Dating to the start of last season — the beginning of the Kalen DeBoer era — Polk has put up 1,121 yards and 10 touchdowns. While it once might have been assumed Polk would return in 2024 as UW’s No. 1 target with Odunze and McMillan off to the NFL, it’s worth wondering now if Polk might have a chance to go with them.

“It’s about time,” tailback Dillon Johnson said of growing appreciation for Polk’s contributions. “Everybody says J.P. is kind of, like, the underdog, I guess. But he’s a different breed. Y’all see the catches. It’s all hands. It’s perfect. He catches everything. I don’t think he has a drop this season.”

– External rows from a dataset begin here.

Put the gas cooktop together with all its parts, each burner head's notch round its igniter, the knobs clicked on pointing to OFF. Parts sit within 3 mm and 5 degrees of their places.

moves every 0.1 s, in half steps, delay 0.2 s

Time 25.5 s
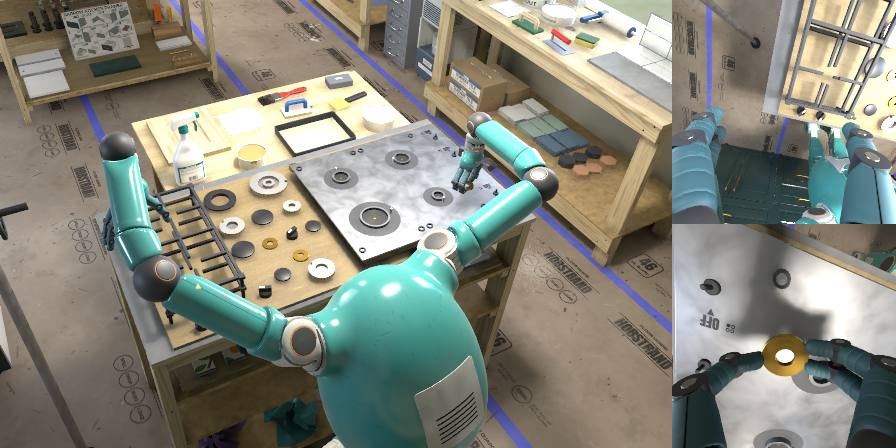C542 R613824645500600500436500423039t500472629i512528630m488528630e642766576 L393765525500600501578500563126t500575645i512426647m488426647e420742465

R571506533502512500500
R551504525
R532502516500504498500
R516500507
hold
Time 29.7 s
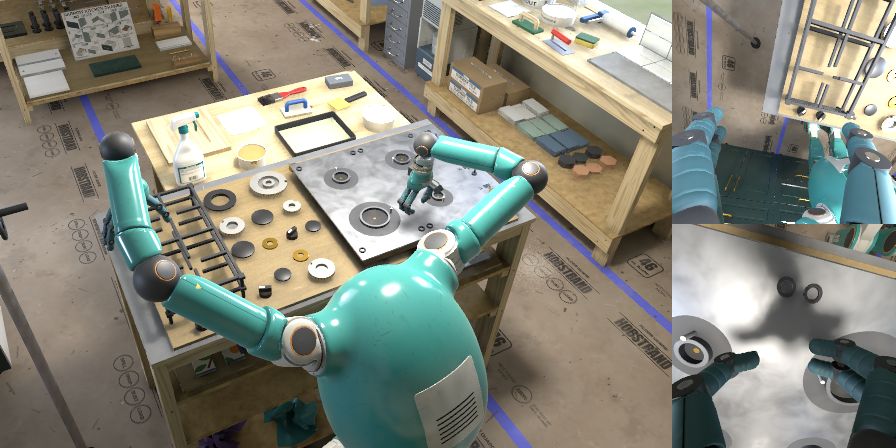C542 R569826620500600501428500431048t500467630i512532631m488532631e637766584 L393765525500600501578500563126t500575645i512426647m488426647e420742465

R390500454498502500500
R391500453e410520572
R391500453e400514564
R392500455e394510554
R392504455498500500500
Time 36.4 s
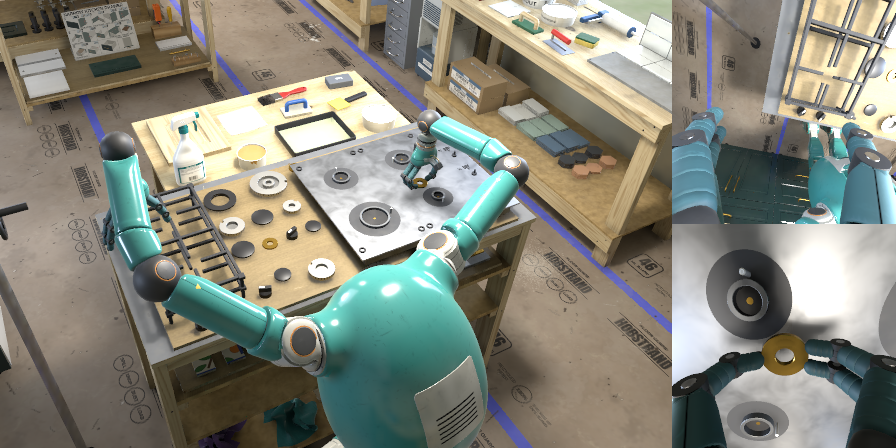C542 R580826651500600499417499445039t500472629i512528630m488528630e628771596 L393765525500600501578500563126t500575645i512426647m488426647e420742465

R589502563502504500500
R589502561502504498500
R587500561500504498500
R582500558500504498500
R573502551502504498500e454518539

Johnson’s recollection is accurate: Polk has caught 21 of 27 targets this year, per Pro Football Focus, and has yet to drop a pass, though his own assessment is harsher. There was one throw, against Boise State, about which Polk says: “It wasn’t necessarily a drop, but I should have caught it. No matter how high, how low, how wide, I always feel like I’ve got to catch those balls from Mike (Penix), because he deserves it.”

He wants it all, but not just when Penix looks in his direction. Blocking is not a chore.

“He wants to tear everybody across from him apart,” Odunze said. “That’s literally his mindset. He has that Dawg mentality. People say that a lot, (but) I don’t use that lightly. He’s a Dawg. He kind of brings that excitement, that aggressiveness, that violence to the game that allows him to make so many different plays.”

In a sport that demands obsessive physical preparation, how does Polk manage to stand out?

“He just goes over the top with all the things that people usually do,” Odunze said. “Like catching JUGS. Whether I’m catching the ball — OK, he’s going to go catch 200. Or I’m working on a route — OK, he’s going to work on a route and then some.”

Polk works out with his local trainer when he goes home, Shephard said, and also has trained in Florida, seeking a “different flavor” whenever he leaves campus. He returns to Lufkin regularly, and hosted his first football camp there this summer.

Over Christmas break, Polk stopped by to work out with the school’s receivers.

It seems they’re learning good habits.